The Problem with Hotel Loyalty Programs

The Problem with Hotel Loyalty Programs is–

The “Wrong People” Get In

The management of Executive Lounges in luxury hotels should make us where a badge.  By ‘us’ I mean travelers like me who invade prestigious hotels and their ‘executive lounges’ by using Hilton points cards to charge gas, public television, trash pick-up and dog food. Nah, probably no badge is necessary in my case, the overstuffed cargo shorts tell the story.

Still, I could probably keep my status secret if I could just keep my mouth closed. Which I cannot. On the morning I had the idea about the badges, the ‘members only Executive Lounge’ was crowded due to the prestigious hotel’s outrageously expensive Independence Day dinner and dance the night before. (The Cinco de Mayo hoopla is an USA chain restaurant promotion to sell more tequila.)

I, too, had attended a Diez y Seis shindig. In fact, it was my childlike enthusiasm for this event that put the loser ‘L’ on my forehead and identified me as a patron in the lounge for the free food rather than to avoid the crowds at the regular restaurant.

I’d reached the lounge at 9:56 with the buffet closing down at 10:00 and asked to share a small round table next to the glass wall with a gentleman and his late twenties daughter.
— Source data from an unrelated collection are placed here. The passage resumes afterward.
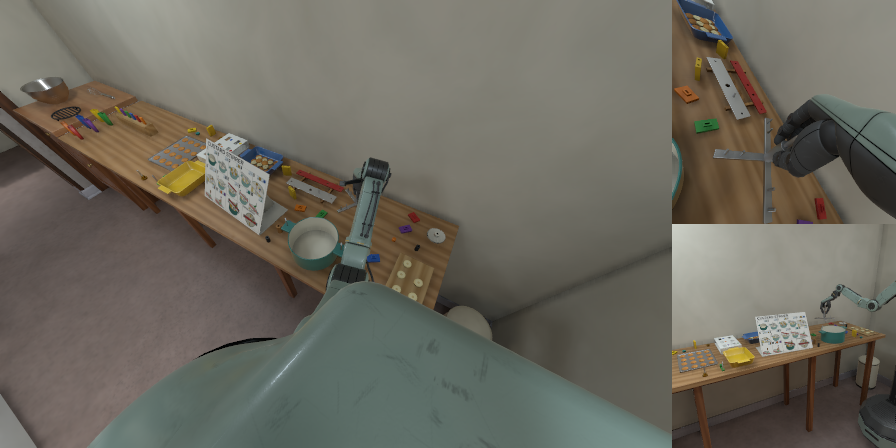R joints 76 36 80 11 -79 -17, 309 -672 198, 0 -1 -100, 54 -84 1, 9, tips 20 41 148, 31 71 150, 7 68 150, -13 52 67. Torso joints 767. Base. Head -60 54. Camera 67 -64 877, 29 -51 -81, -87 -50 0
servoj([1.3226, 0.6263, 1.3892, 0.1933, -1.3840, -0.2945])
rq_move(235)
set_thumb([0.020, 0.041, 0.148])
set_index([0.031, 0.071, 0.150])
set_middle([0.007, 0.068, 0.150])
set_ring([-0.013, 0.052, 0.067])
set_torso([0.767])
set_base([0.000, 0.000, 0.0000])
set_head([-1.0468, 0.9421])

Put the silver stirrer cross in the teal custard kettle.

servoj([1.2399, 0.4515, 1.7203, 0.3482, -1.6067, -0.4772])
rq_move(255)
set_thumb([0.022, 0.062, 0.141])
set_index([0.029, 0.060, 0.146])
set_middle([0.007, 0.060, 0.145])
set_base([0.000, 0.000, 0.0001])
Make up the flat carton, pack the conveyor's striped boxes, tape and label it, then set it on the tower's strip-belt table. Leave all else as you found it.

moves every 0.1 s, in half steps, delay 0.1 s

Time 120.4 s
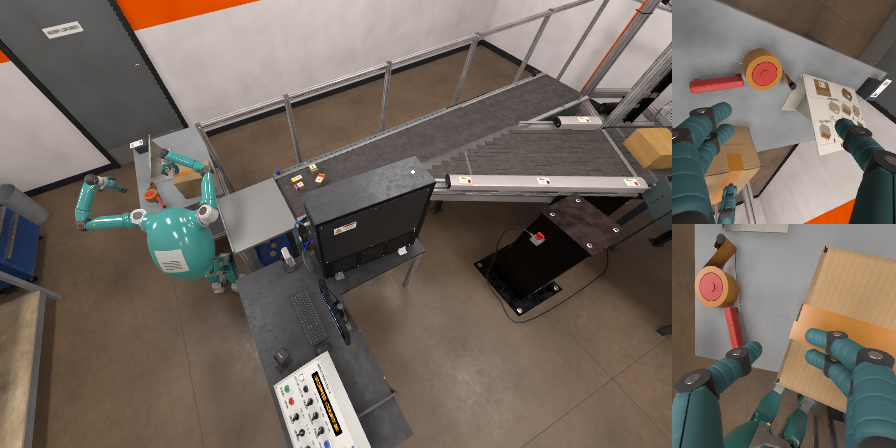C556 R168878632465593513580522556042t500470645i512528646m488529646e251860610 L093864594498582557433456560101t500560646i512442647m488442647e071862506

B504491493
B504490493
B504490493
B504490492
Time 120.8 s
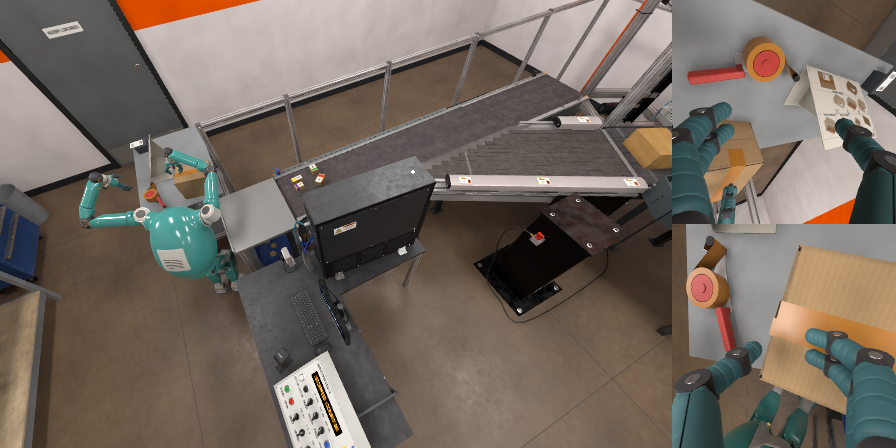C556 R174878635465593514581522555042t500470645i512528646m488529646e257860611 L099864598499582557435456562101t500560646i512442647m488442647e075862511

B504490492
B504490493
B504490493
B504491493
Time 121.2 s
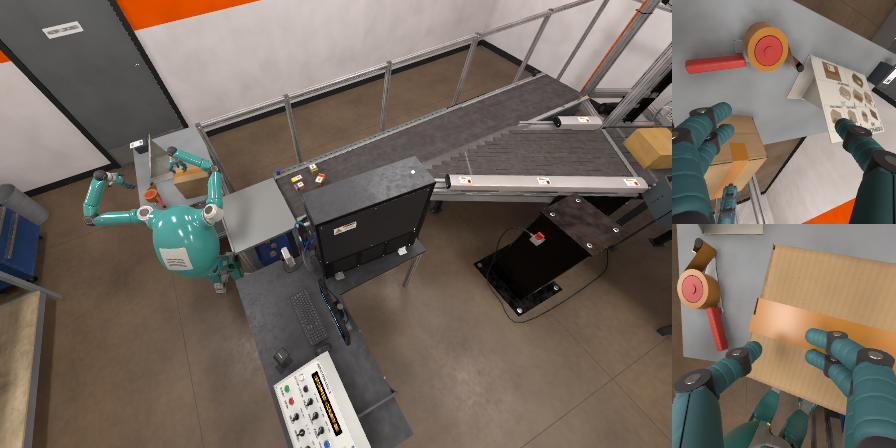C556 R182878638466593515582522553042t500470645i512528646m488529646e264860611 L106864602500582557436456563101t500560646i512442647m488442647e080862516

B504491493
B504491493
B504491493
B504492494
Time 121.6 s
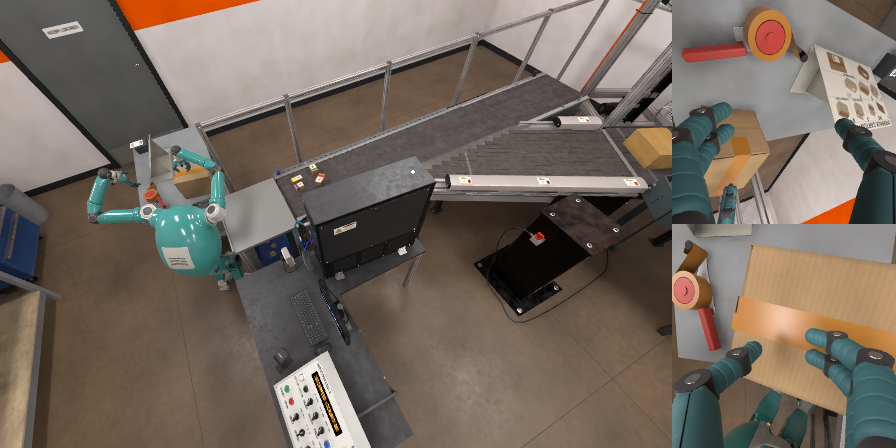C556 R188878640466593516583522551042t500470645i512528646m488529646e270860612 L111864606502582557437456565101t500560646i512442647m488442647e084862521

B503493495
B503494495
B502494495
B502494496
We exchanged basic information with the daughter saying she’d had just begun her professional life after six years of college.
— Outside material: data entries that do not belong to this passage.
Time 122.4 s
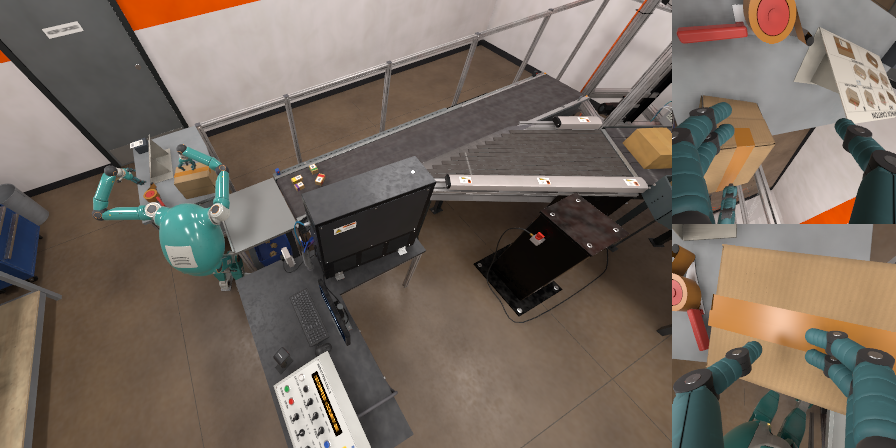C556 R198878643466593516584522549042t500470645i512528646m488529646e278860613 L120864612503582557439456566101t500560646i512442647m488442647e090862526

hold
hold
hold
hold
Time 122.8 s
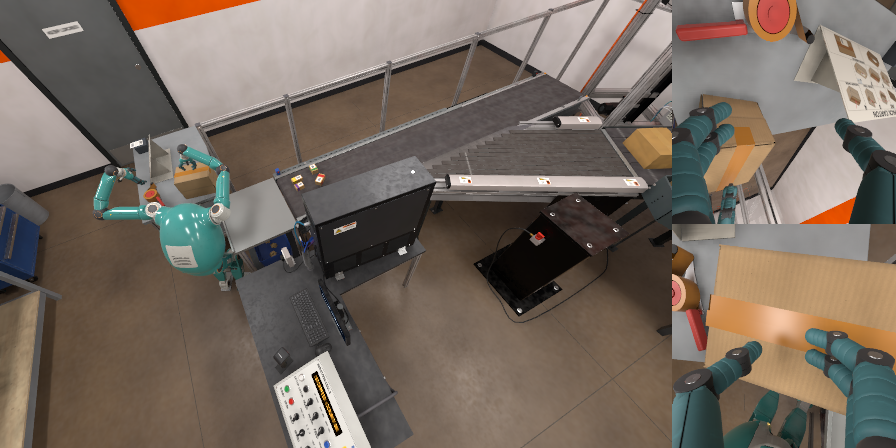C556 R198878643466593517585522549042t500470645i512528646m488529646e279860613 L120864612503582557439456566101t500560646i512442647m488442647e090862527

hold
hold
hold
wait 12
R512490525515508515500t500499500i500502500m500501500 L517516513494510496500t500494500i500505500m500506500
The table here on the 26th floor would provide an excellent view of the parade to begin in an hour. The daughter asked about my Zapata tee-shirt from El Mercado Restaurant in San Antonio and that was enough to flip my “Viva Mexico!” switch.
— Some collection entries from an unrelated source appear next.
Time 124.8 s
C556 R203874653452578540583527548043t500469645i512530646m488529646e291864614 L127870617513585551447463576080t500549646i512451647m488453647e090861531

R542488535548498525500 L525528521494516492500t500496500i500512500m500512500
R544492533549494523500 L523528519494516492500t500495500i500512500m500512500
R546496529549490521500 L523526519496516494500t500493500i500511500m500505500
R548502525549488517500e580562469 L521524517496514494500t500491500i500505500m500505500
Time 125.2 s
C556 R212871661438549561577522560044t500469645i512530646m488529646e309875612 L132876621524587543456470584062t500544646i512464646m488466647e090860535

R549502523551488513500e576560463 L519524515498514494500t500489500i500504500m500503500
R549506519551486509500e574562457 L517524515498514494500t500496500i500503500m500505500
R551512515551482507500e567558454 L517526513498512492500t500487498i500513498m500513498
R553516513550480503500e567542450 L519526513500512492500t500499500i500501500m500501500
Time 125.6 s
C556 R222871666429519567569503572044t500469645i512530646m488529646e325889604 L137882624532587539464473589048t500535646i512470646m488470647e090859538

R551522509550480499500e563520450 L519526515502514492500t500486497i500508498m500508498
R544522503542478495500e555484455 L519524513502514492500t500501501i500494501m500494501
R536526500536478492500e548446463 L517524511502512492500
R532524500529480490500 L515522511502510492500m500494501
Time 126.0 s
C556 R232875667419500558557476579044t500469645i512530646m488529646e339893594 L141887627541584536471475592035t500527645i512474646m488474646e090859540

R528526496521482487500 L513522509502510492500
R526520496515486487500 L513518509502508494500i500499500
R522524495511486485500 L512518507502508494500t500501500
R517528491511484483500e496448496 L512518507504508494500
Me: “Yes, I thought this was perfect to wear to the big fiesta.”

The daughter (eyes narrowed): “You went to the Zocalo last night . . . by yourself?”

It doesn’t say much for me as a psychologist that I didn’t pick up the distain in her voice and save my dignity. But, apparently, I have no social survival skills at all.

Me: “Sure.”

The daughter: “Now . . .  where did you say you are from?” Her tone suggested that, surely, I must be out of a treatment center on a pass.

Me: “Texas. And get this! For the first time in my life, last night, being a woman was a giant free pass, because after a couple of hours the policia said all the women could go in first! What a deal! Viva! Viva la Revolución! Viva Zapata!”

The daughter, her eyes now slits: “Actually, I think that’s still a common practice in more primitive cultures.”

Me: “Still, it took almost three hours to get to the security check point. But, you know what? (Sounds like a question, but I was only taking a breath.) Even standing in the crowd was a blast because I met all kinds of people–farmers, students, couples with their kids, old men with great stories. Zapata and Pancho Villa mustaches. Flags, some people painted gold, sombreros and all! The thing is, the party’s not about politics or ‘Yea our country … or, we’re number one, you know. It’s about the concept of revolution, about hope of equality of for all people. How cool is that?”

Apparently not so cool. A gurgle bubbled up from the daughter, similar to cry of a doomed damsel in a horror movie.

The daughter: “Well, okay. The people from the country are mostly illiterate. They cling to the past like children. Pitiful, really. Lazy, most of them.”

Me: “Oh. I guess I don’t see it the same way.” My Inner Revolutionary was now engaged. “One of the things I love most about Mexico is the idea that art and music must be available to everyone, not just the rich. Like Diego Rivera only painting murals in public spaces. Some of the people last night even carried crosses.”

The daughter gathered her things to go: “Yes, it’s rather sad, really. The poor in this country are quite backward and superstitious.”

Me: “You don’t need to leave we can all see the par . . .”

The daughter: “Oh, no, dear. We will be watching the parade, but we have a reserved section in front of the hotel.”

Me: “Of course, you do. Maybe I’ll see you later. By the way, what’s that new profession you hinted about?”

The daughter: “I’m in wealth management.”

I wondered if any of the wealthy people ever broke the rule against attending free events and realized what they were missing?




I'm a psychologist who goes to way too many movies, for the same reason I chose this profession. I love stories. I use movies and novels working with people in my office and during speaking engagements. "You should write some of this down," I kept being told. So, this is it, folks.